Naturalna komórka zabójcy w układowym toczniu rumieniowatym. Wady w litycznej aktywności efektorowej i odpowiedzi na interferon i induktory interferonu.

Spontaniczna cytotoksyczność, w której pośredniczą komórki NK, jest upośledzona w kilku chorobach ludzkich, w tym układowym toczniu rumieniowatym (SLE). Dokładny mechanizm (mechanizmy), dzięki któremu aktywność NK jest tłumiona u pacjentów z SLE, jest ogólnie nieznana. Niniejsze badanie zaprojektowano tak, aby skupić się na wadach komórkowych per se w komórkach NK od pacjentów ze SLE. Zaobserwowano, że zwykłe działanie wzmacniające interferon (IF) i induktory IF było istotnie upośledzone u pacjentów z SLE. Z 24 pacjentów z SLE badanych 17 miało istotnie obniżoną aktywność NK w stosunku do kontroli. Continue reading „Naturalna komórka zabójcy w układowym toczniu rumieniowatym. Wady w litycznej aktywności efektorowej i odpowiedzi na interferon i induktory interferonu.”

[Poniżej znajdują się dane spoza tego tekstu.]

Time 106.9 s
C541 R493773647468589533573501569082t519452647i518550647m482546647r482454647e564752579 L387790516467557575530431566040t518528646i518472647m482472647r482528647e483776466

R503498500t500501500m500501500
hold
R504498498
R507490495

Ugrupowanie węglowodanowe czynnika von Willebranda nie jest konieczne do utrzymania struktury multimerycznej i aktywności kofaktora rystocetyny, ale chroni przed degradacją proteolityczną.

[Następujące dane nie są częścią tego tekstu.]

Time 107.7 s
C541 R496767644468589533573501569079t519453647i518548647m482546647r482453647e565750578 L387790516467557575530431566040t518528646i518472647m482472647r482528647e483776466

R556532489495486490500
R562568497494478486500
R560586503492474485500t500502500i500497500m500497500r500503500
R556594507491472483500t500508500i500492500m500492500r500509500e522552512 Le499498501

Aby lepiej zdefiniować rolę węglowodanów w strukturze i aktywność kofaktora ristocetyny czynnika von Willebranda, usunęliśmy do 83% całkowitej heksozy poprzez sekwencyjne traktowanie cząsteczki endo-beta-N-acetylo-glukozoaminidazą F (endo F) , neuraminidaza i beta-galaktozydaza. Sam Endo F usuwał 69% całkowitej heksozy i D-galaktozy i 71% kwasu sialowego. Jednakże nie było zauważalnej utraty dużych multimerów, a aktywność kofaktora rystocetyny została zmniejszona tylko o 11%. Zredukowana podjednostka czynnika von Willebranda migruje szybciej w żelach poliakrylamidowych zawierających SDS, co odpowiada 10% spadkowi masy cząsteczkowej. Wszystkie multimery nieredukowanego, modyfikowanego węglowodanowo czynnika von Willebranda migrowały szybciej w SDS-agarozie, ale wzór trypletowy poszczególnych multimerów pozostał niezmieniony. Continue reading „Ugrupowanie węglowodanowe czynnika von Willebranda nie jest konieczne do utrzymania struktury multimerycznej i aktywności kofaktora rystocetyny, ale chroni przed degradacją proteolityczną.”

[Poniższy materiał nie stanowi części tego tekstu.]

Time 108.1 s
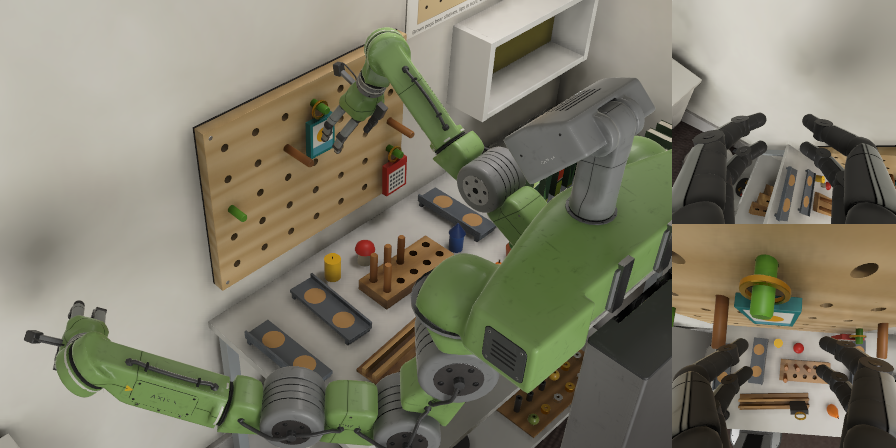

Cytotoksyczność in vitro i ochrona transplantacyjna przez autologiczne naturalne i aktywowane zabójcze komórki przeciwko transformowanej in vitro rakotwórczej linii fibroblastów. Studium przypadku.

Cytotoksyczną odpowiedź immunologiczną przez autologiczne komórki NK (NK) przeciwko spontanicznej transformowanej in vitro rakotwórczej linii fibroblastów, VIP-F: T, badano w 4-godzinnym oznaczeniu mikrocytotoksyczności z uwalnianiem 51Cr i w technice neutralizacji komórek nowotworowych in vivo u myszy nagich. . Chociaż wysoce cytotoksyczne wobec docelowego prototypu NK K562, autologiczne komórki NK w stanie początkowym były tylko nieznacznie cytotoksyczne wobec VIP-F: T i niereaktywne wobec autologicznych normalnych fibroblastów, Pen-F2. Autologiczna aktywność NK przeciwko VIP-F: T może jednak być indukowana przez 2-16-godzinne traktowanie komórek NK kilkoma gatunkami interferonu i interleukiną 2 wolną od interferonu (IL-2). Wspólna hodowla in vitro (IVC) w IL-2 autologicznych limfocytów krwi obwodowej (PBL) przeciwko VIP-F: T została przedstawiona za pomocą sortowania komórek aktywowanych fluorescencyjnie i przez konkurencję z zimnym celem w celu wygenerowania prawie wyłącznie populacji efektorowej zawierającej HNK-1 oraz fenotypy Leu-11a, które wykazywały specyficzność wobec receptora dla VIP-F: T różniła się od receptorów na komórkach Pen-F2 lub K562. Continue reading „Cytotoksyczność in vitro i ochrona transplantacyjna przez autologiczne naturalne i aktywowane zabójcze komórki przeciwko transformowanej in vitro rakotwórczej linii fibroblastów. Studium przypadku.”